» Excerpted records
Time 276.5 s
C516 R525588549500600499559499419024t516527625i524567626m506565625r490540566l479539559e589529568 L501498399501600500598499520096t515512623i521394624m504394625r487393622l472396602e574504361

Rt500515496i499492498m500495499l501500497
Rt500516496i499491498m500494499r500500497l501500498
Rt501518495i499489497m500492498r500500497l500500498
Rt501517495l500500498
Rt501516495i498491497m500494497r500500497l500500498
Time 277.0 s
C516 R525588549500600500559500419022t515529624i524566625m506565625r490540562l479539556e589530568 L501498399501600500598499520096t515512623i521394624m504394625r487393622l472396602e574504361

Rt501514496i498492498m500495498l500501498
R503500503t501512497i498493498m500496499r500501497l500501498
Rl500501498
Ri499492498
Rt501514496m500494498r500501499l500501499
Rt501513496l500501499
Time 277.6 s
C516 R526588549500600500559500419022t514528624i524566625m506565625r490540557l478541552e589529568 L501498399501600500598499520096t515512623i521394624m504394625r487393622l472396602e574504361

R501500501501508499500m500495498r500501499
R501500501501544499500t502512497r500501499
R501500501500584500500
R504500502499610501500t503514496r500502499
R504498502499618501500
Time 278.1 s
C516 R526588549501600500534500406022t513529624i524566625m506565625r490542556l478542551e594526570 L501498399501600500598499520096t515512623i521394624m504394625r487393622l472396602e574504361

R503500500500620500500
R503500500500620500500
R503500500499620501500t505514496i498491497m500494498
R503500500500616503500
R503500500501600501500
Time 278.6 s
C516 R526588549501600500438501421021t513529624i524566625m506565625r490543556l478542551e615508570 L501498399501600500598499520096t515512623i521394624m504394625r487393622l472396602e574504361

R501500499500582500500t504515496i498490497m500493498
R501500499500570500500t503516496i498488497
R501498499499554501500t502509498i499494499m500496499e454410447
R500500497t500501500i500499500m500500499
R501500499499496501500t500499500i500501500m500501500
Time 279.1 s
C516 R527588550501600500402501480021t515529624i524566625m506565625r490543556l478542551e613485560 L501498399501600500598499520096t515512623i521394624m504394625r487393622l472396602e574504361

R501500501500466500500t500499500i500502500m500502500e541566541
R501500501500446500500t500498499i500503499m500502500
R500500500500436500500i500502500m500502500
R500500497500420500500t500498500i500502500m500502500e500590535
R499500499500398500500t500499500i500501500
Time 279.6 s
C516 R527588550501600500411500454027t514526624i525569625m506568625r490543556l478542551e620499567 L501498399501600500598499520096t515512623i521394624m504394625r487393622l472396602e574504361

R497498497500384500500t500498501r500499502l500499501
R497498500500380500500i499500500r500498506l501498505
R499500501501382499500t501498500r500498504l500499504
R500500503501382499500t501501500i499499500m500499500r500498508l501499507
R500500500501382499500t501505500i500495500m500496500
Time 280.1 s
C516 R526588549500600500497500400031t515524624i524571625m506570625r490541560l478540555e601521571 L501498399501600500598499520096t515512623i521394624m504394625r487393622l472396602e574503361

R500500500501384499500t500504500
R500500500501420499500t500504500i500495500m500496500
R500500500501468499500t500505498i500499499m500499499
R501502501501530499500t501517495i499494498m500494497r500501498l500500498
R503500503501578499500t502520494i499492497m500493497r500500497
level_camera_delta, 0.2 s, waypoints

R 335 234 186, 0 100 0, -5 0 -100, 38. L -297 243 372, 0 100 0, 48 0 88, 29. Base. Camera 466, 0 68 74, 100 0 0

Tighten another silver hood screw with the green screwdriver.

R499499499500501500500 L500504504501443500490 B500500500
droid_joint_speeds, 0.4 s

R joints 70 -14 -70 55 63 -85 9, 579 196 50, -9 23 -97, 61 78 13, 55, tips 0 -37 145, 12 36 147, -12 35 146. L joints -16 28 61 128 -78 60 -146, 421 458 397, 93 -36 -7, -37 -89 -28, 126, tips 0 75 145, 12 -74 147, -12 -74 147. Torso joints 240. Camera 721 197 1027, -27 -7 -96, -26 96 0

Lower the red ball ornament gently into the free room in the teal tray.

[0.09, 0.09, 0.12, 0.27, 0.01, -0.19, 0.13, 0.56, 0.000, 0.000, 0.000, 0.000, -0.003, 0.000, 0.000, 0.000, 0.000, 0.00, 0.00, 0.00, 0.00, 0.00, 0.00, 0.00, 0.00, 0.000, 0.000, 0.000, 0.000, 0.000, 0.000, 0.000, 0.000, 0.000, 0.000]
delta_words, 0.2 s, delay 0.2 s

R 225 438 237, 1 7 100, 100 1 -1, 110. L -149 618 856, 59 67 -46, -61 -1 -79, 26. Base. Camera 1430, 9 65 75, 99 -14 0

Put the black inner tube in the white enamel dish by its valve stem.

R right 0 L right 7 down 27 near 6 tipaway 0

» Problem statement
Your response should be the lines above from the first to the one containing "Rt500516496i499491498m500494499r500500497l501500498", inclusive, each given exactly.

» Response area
Time 276.5 s
C516 R525588549500600499559499419024t516527625i524567626m506565625r490540566l479539559e589529568 L501498399501600500598499520096t515512623i521394624m504394625r487393622l472396602e574504361

Rt500515496i499492498m500495499l501500497
Rt500516496i499491498m500494499r500500497l501500498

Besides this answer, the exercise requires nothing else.